Наконец госпожа дома встала с постели, поблекшая и постаревшая. Она принялась за обычные дела, но без прежней энергии, будто утратила все честолюбие и желание перемен.
Жена Синухета знала, как ее мужа принял фараон, и, по-видимому, оставила мечты возвыситься с помощью сыновей. Много тех, кто мечтает о большем, - тех, кто добивается, единицы: и далеко не всегда вожделенная цель стоит затраченных сил! И плата бывает очень высока!
Синухет не мог сейчас покинуть дом, хозяйство нуждалось в его присмотре; и когда маленького Мернептаха бальзамировали, его саркофаг повез в Уасет Реннефер. Вернулся слуга взбудораженным. Исполнив печальный долг для своего господина, Реннефер узнал, что фараон собирается в поход в Азию - замирять Сирию, Хеттское царство и Амурру*.
- Его величество сам поведет воинов, - рассказывал Реннефер, трепеща от гордости за такого царя. - Я видел - живой Хор стоял в своей колеснице, когда “царские храбрецы” приветствовали его на площади перед дворцом… Они кричали так громко, что чуть не оглушили меня! Воины любят нашего царя!
Вся семья Синухета собралась в общей комнате внизу послушать возвратившегося из столицы, и даже госпожа ради таких новостей забыла о враждебности к Белле.
- А царь любит воевать? - спросила англичанка неожиданно для всех. Она в эту минуту вновь думала о сыне и о том, что побудило Сети завербовать его.
Мути воззрилась на наложницу, выведенная из себя такой дерзостью, - чужеземка, наполовину невольница, смела судить о божественном правителе! Но Синухет, подняв руку, успокоил жену и ответил Белле:
- Царь, который не любит воевать, не удержится на престоле Хора. Сердце фараона должно быть крепче камня, потому что многие ныне восстают против нас… Говорят, что Сети радует сердца людей своей жестокостью к побежденным!
Синухет усмехнулся, обнаружив двойной смысл своих дерзких слов.
- Его величество приносит человеческие жертвы своему богу, Сетх один из немногих, кто требует их!
Белла не могла не признать, что ее господин судит разумно. Она сама всегда признавала “историческую справедливость” тех или иных жестоких деяний прошлых веков, когда проходила их в школе. Но теперь ей предстояло испытать такую справедливость на себе и своем сыне…
Но ведь армия Та-Кемет набирается из простолюдинов… Почему бы и сыну знатного человека не разделить эту судьбу? Сети был прав, временами думала Белла, сравнивая Амон-Аха и своего мальчика.
Если бы только Сетеп-эн-Сетх не был рожден таким необыкновенным образом!
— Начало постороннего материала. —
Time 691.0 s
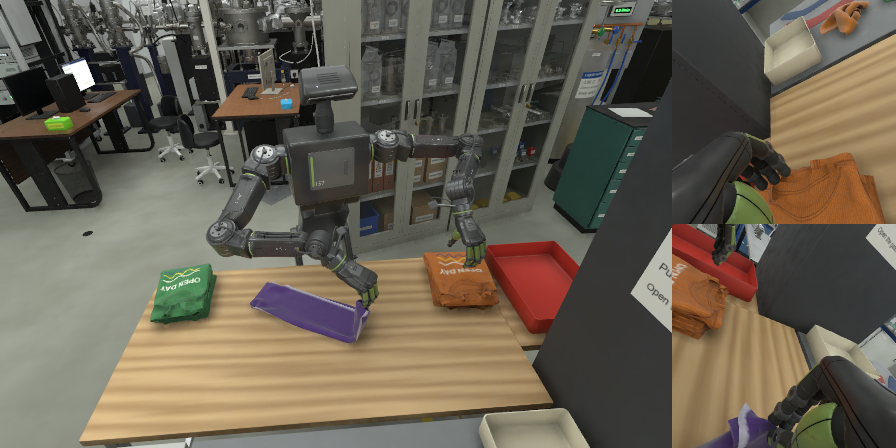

Неужели он обречен проливать кровь за эту древнюю страну и, может быть, погибнуть, как его товарищи, которые всецело принадлежат этому времени?..
Белла молилась, чтобы ее сын вырос при другом царе; хотя не имела понятия, что в конечном счете окажется хуже.
Их деревни слухи о войне почти не взволновали; но вскоре они своими глазами увидели подтверждение слов Реннефера. Синухет увидел с крыши огромные корабли - и, бегом спустившись, позвал домашних посмотреть.
Когда они сошли к реке, флотилия еще не миновала их. Тяжело нагруженные барки шли медленно, и на палубе каждой стояли и сидели воины, с луками, мечами и тонкими копьями. Эти люди были полуголые, в легких панцирях, круглых кожаных и даже матерчатых шлемах. До зрителей, собравшихся на обоих берегах, донесся маслянистый запах их пота.
Белла подумала, сколько из этих сильных здоровых мужчин не вернется назад…
- Как медленно идут суда, - сказала она, выразив свою тревогу в других словах.
Синухет взглянул на наложницу - и сказал совсем не то, что она ожидала.
- Мы не строим надежных морских кораблей, и эти не предназначены для сражений. Воины высадятся и пойдут пешими через пустыню на востоке.
Белла вздрогнула.
- Пешими?..
Она представила себе это пекло.
Синухет улыбнулся - как он умел улыбаться, одними уголками губ; черные глаза остались неподвижными.
- Не все - у нашего царя есть колесничее войско… Он сам любит охотиться в пустыне, разъезжая на колеснице. Теперь будет посылать стрелы во врагов, стоя во главе своих храбрецов!